THE Allen Institute for AI created the open language model, or OLMo, which is a large open source language model whose goal is to advance the science of language models through open research. It marks a major step in the evolution of major language models.
Unlike current large open language models like Lama And Mistral, which could limit access to their training data, architectures or evaluation methodologies, OLMo stands out by offering full access to its pre-training data, training code, model weights and its evaluation suite. This opening aims to enable academics and researchers to collectively study and advance the field of language modeling.
OLMo represents a collaborative effort to advance the science of language models. The developers behind the LLM are on a mission to empower academics and researchers by giving them access to the training code, models, and assessment code needed for open research.
The architecture of OLMo is built on that of AI2 Dolma dataset, which presents an open corpus of three trillion tokens. It includes full model weights for four 7B scale model variants, each trained to at least 2T tokens. Innovative aspects of OLMo include its training approaches, its size, and the diversity of data it was trained on. The unique features that set it apart from its predecessors are its open source nature and comprehensive release of training and assessment tools.
OLMo’s key differentiators include:
Complete pre-training data and code: OLMo is built on AI2’s Dolma dataset, comprising an open corpus of three trillion tokens that covers a diverse mix of web content, academic publications, codes, books, and encyclopedic documents. This dataset is publicly available, allowing researchers to understand and leverage the exact data used to train the models.

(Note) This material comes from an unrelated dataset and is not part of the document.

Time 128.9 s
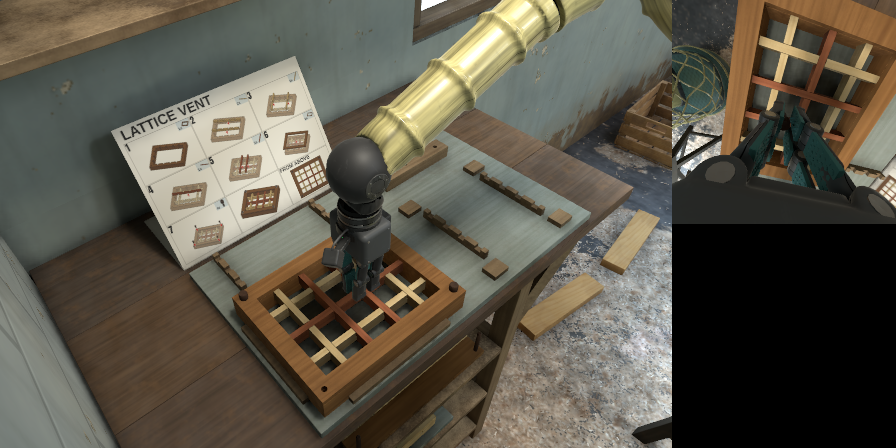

Full frame version: The framework includes not only model weights, but also training code, inference code, training metrics, and logs for four 7B-scale model variants. It even provides over 500 checkpoints per model for in-depth evaluation, all under the Apache 2.0 license.

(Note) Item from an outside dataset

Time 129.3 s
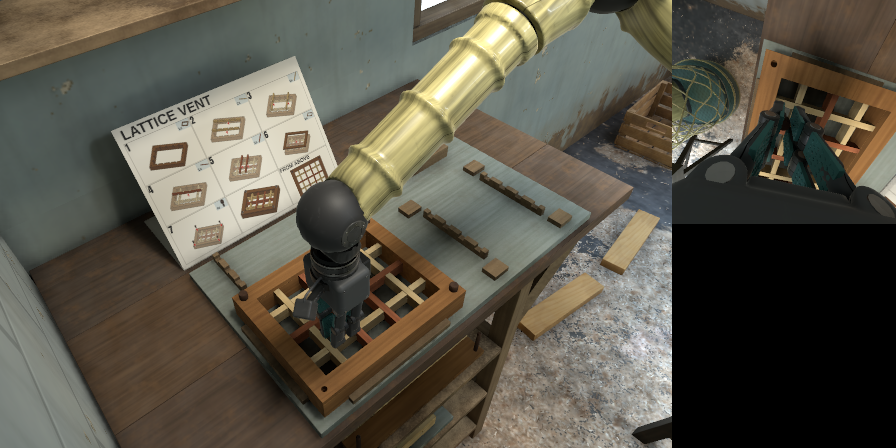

Assessment and reference tools: AI2 is released Paloma, a benchmark for evaluating language models in various domains. This allows for standardized performance comparisons and deeper insights into the model’s capabilities and limitations.
Unlike its contemporaries like Llama and Mistral, who have made significant contributions to the AI landscape through their respective advancements and specializations, OLMo’s commitment to openness and transparency sets a new precedent. It promotes a collective and transparent approach to ethically understanding, improving and advancing the capabilities of language models.
AI2’s development of OLMo is a collaborative effort involving partnerships with several organizations and institutions. AI2 has partnered with AMD and CSC, using the GPU portion of the pre-exascale LUMI supercomputer powered entirely by an AMD processor. This collaboration extends to the hardware and computing resources necessary for the development of OLMo.
AI2 has partnered with organizations such as AI surge And MosaicML for data and training code. These partnerships are crucial to providing the diverse data sets and sophisticated training methodologies that support OLMo’s capabilities. The collaboration with the Paul G. Allen School of Computer Science and Engineering at the University of Washington and Databricks, Inc.. also played a central role in the realization of the OLMo project.
It’s important to note that OLMo’s current architecture is not the same as the models that power chatbots or AI assistants, which use instruction-based models. However, it is on the roadmap. According to AI2, there will be many improvements to the model in the future. In the coming months, there are plans to iterate on OLMo by introducing different model sizes, modalities, datasets, and capabilities to the OLMo family. This iterative process aims to continually improve the performance and usefulness of the model to the research community.
OLMo’s open and transparent approach, along with its advanced capabilities and commitment to continuous improvement, make it a major step in the evolution of LLMs.